Weight-Biased Leftist Heaps: advantages of top-down version of merge?

Question

I am self-studying Okasaki's Purely Functional Data Structures, now on exercise 3.4, which asks to reason about and implement a weight-biased leftist heap. This is my basic implementation:

(* 3.4 (b) *)
functor WeightBiasedLeftistHeap (Element : Ordered) : Heap =
struct
  structure Elem = Element

  datatype Heap = E | T of int * Elem.T * Heap * Heap

  fun size E = 0
    | size (T (s, _, _, _)) = s
  fun makeT (x, a, b) =
    let
      val sizet = size a + size b + 1
    in
      if size a >= size b then T (sizet, x, a, b)
      else T (sizet, x, b, a)
    end

  val empty = E
  fun isEmpty E = true | isEmpty _ = false

  fun merge (h, E) = h
    | merge (E, h) = h
    | merge (h1 as T (_, x, a1, b1), h2 as T (_, y, a2, b2)) =
      if Elem.leq (x, y) then makeT (x, a1, merge (b1, h2))
      else makeT (y, a2, merge (h1, b2))
  fun insert (x, h) = merge (T (1, x, E, E), h)

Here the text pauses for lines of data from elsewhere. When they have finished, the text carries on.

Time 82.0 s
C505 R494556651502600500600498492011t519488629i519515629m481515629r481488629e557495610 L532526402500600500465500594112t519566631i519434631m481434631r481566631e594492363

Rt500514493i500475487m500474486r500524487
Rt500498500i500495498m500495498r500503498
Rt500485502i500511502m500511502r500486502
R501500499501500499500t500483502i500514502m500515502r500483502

  fun findMin E = raise Empty
    | findMin (T (_, x, a, b)) = x
  fun deleteMin E = raise Empty
    | deleteMin (T (_, x, a, b)) = merge (a, b)
end

Now, in 3.4 (c) & (d), it asks:

Currently, merge operates in two passes: a top-down pass consisting of calls to merge, and a bottom-up pass consisting of calls to the helper function, makeT. Modify merge to operate in a single, top-down pass. What advantages would the top-down version of merge have in a lazy environment? In a concurrent environment?

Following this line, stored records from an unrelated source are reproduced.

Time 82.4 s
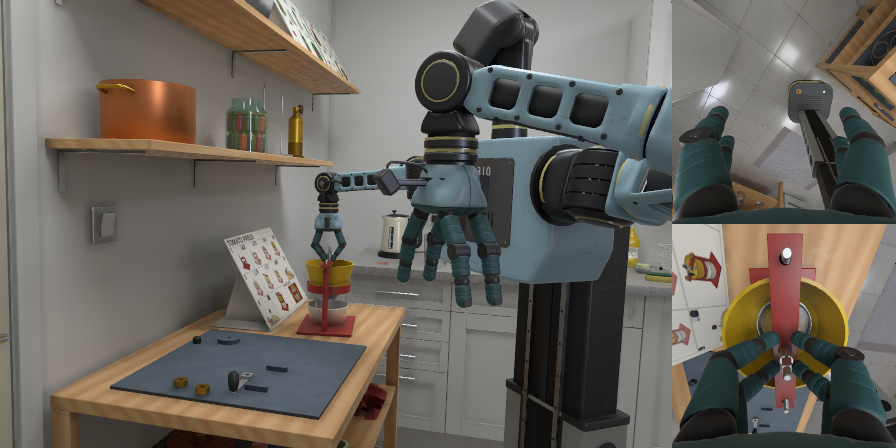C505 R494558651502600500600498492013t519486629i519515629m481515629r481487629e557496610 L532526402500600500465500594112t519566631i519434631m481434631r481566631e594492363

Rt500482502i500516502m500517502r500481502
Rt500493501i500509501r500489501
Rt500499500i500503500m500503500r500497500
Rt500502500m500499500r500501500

I changed the merge function by simply inlining makeT, but I fail to see any advantages, so I think I haven't grasped the spirit of these parts of the exercise. What am I missing?

  fun merge (h, E) = h
    | merge (E, h) = h
    | merge (h1 as T (s1, x, a1, b1), h2 as T (s2, y, a2, b2)) =
      let
        val st = s1 + s2
        val (v, a, b) =
          if Elem.leq (x, y) then (x, a1, merge (b1, h2))
          else (y, a2, merge (h1, b2))
        in
          if size a >= size b then T (st, v, a, b)
          else T (st, v, b, a)
        end

---

I think I've figured out one point with regards to lazy evaluation. If I don't use the recursive merge to calculate the size, then the recursive call won't need to be evaluated until the child is needed:

  fun merge (h, E) = h
    | merge (E, h) = h
    | merge (h1 as T (s1, x, a1, b1), h2 as T (s2, y, a2, b2)) =
      let
    val st = s1 + s2
        val (v, ma, mb1, mb2) =
        if Elem.leq (x, y) then (x, a1, b1, h2)
        else (y, a2, h1, b2)
      in
        if size ma >= size mb1 + size mb2
        then T (st, v, ma, merge (mb1, mb2))
        else T (st, v, merge (mb1, mb2), ma)
      end

Is that all? I am not sure about concurrency though.

Answer 1

I think you've essentially got it as far as the lazy evaluation goes -- it's not very helpful to use lazy evaluation if you are going to have to end up traversing the whole data structure to find out anything every time you do a merge...

As to the concurrency, I expect the issue is that if, while one thread is evaluating the merge, another comes along and wants to look something up, it will not be able to get anything useful done at least until the first thread completes the merge. (And it might even take longer than that.)

Answer 2

It doesn’t any benefit to WMERGE-3-4C function in a lazy environment. It still does all the work that the original down-up merge did. It pretty sure it would not be any easier for the language system to memorize.. No benefit to WMERGE-3-4C functions in a concurrent environment. Each call to WMERGE-3-4C does all its work before passing the buck to another instance of WMERGE-3-4C. In fact, if we eliminated the recursion by hand, WMERGE-3-4C could be implemented as a single loop that does all the work while accumulating a stack, then a second loop that does the REDUCE work on the stack. The first loop would not be naturally parallizable, though maybe the REDUCE could operate by calling the function on pairs, in parallel, until only one element remained in the list.